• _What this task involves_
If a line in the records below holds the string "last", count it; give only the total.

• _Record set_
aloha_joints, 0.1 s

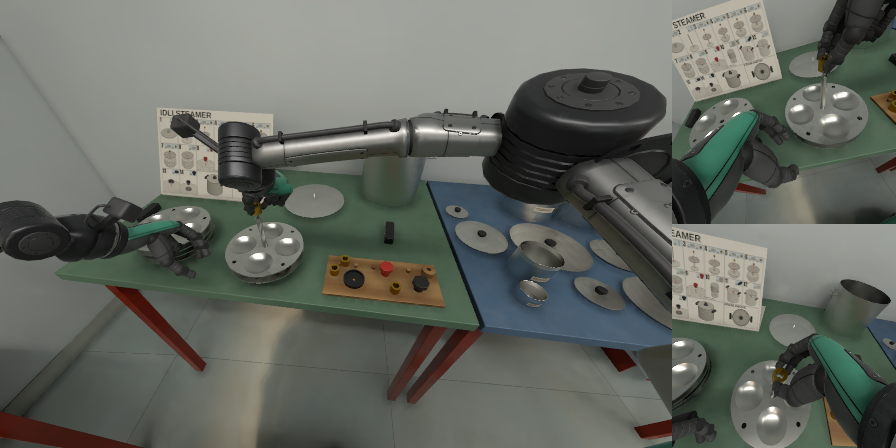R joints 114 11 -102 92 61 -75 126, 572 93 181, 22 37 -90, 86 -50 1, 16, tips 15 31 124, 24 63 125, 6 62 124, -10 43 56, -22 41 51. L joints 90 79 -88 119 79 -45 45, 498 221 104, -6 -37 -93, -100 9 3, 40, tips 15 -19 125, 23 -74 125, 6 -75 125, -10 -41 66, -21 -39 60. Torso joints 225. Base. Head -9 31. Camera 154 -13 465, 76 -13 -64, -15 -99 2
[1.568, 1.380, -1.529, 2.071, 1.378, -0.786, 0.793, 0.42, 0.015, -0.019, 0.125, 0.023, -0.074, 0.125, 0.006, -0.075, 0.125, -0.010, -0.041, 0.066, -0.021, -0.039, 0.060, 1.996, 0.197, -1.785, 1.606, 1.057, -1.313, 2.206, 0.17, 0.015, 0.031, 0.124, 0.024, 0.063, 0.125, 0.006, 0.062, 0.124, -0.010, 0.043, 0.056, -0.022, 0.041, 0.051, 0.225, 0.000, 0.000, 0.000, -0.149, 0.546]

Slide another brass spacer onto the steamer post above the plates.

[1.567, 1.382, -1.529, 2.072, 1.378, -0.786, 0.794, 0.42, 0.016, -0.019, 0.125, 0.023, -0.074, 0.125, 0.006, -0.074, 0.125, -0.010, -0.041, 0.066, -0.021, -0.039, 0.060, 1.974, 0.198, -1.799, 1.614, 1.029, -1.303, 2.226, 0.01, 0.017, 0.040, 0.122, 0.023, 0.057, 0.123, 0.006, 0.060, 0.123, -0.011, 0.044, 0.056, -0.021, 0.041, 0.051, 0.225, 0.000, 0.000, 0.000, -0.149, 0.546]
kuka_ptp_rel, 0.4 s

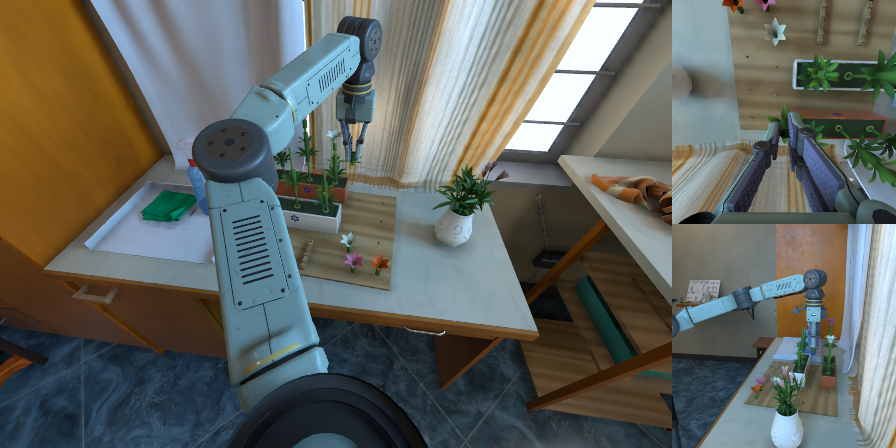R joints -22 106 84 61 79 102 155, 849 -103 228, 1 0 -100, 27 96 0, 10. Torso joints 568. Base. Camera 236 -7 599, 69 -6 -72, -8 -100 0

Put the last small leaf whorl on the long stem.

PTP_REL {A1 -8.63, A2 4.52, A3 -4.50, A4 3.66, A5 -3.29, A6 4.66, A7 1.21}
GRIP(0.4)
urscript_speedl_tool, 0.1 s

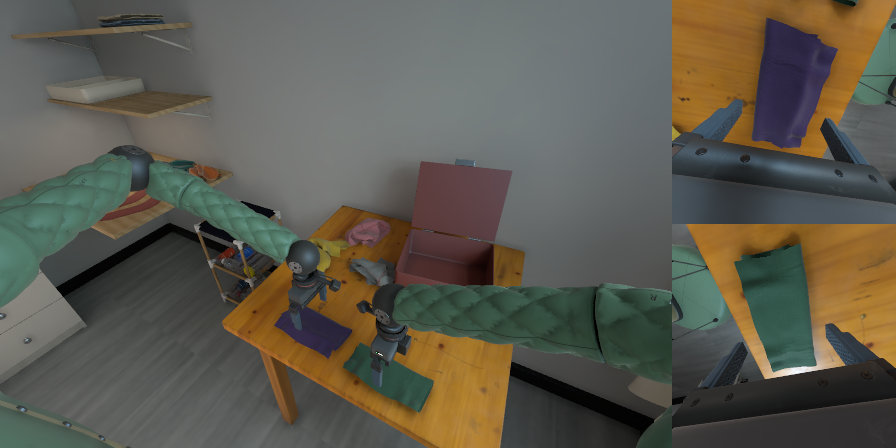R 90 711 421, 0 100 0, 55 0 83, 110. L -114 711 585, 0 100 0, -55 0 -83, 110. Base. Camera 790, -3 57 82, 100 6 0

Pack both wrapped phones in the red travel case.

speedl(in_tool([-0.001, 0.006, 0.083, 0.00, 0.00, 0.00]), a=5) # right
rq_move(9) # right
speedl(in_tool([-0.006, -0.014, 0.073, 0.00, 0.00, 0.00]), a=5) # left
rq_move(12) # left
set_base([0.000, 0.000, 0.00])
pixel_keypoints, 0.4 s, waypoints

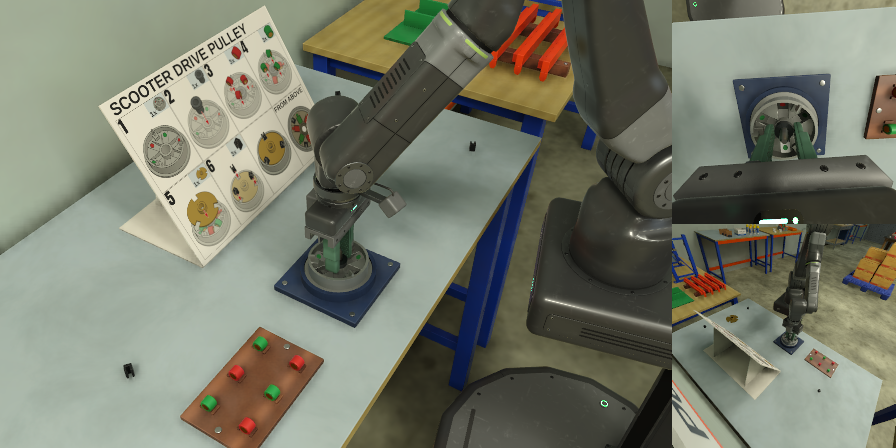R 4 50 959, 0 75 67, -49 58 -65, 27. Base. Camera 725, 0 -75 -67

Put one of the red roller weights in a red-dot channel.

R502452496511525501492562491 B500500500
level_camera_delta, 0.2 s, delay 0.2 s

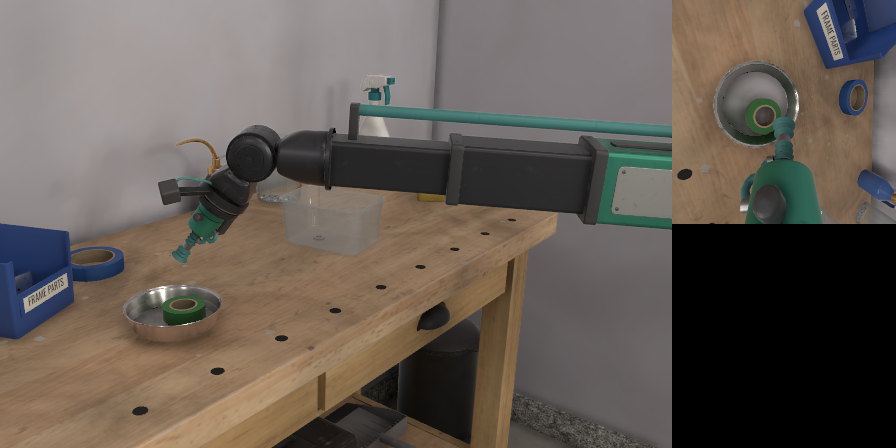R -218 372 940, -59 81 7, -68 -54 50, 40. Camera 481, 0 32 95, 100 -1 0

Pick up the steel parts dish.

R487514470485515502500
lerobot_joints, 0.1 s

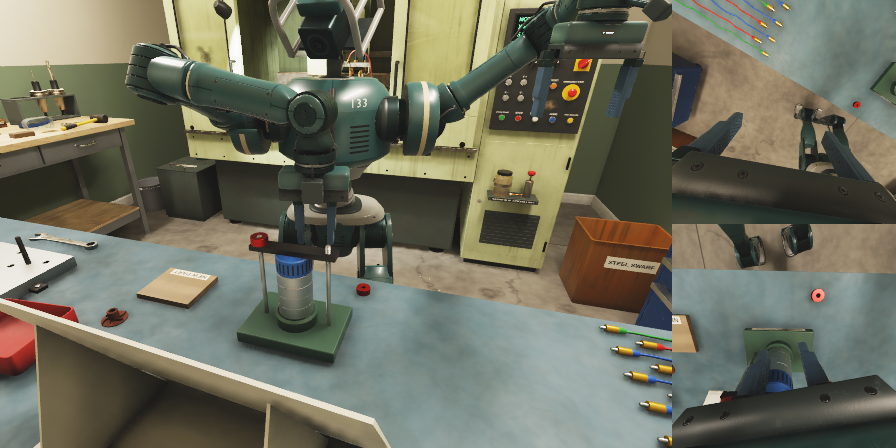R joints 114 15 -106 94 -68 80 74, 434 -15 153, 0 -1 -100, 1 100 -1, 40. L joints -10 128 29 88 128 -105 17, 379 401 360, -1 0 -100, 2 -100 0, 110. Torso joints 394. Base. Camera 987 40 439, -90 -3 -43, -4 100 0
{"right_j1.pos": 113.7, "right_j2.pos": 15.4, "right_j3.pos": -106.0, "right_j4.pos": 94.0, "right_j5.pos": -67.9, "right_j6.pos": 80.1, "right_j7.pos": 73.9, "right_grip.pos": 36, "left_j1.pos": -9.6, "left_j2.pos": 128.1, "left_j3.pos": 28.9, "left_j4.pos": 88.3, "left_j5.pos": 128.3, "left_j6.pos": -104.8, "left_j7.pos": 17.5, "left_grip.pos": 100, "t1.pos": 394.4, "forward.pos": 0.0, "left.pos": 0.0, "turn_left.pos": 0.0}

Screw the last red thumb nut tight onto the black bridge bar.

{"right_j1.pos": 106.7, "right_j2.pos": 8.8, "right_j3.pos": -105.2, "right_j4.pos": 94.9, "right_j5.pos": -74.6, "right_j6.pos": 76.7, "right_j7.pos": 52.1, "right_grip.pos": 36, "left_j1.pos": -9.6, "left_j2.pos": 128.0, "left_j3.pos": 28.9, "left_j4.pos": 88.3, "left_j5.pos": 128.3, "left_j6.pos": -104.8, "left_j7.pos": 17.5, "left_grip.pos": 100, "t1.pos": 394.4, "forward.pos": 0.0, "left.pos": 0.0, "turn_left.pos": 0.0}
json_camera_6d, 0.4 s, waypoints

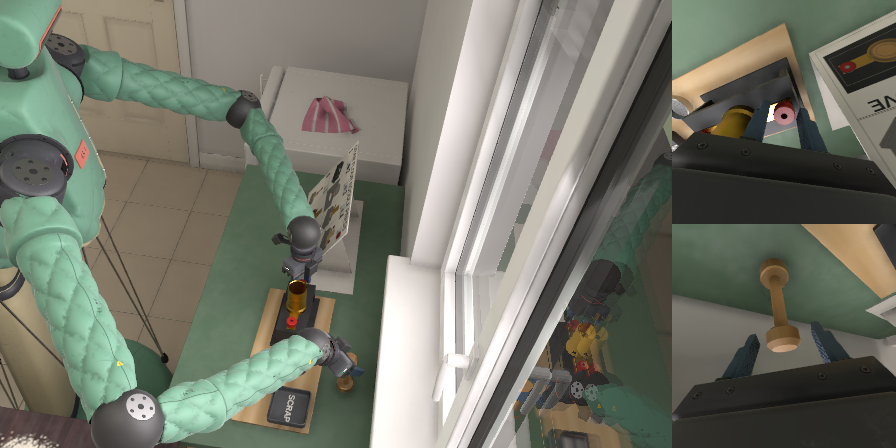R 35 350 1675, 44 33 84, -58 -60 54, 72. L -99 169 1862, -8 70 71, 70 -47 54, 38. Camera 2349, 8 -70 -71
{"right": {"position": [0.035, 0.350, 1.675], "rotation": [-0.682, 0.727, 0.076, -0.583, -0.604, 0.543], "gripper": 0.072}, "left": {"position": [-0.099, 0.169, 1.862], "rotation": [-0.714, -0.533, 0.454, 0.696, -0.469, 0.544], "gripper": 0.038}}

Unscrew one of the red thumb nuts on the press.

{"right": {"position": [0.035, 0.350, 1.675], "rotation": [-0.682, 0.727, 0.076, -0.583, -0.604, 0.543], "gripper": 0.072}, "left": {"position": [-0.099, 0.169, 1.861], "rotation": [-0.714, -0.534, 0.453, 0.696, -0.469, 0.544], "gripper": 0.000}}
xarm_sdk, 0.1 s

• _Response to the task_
2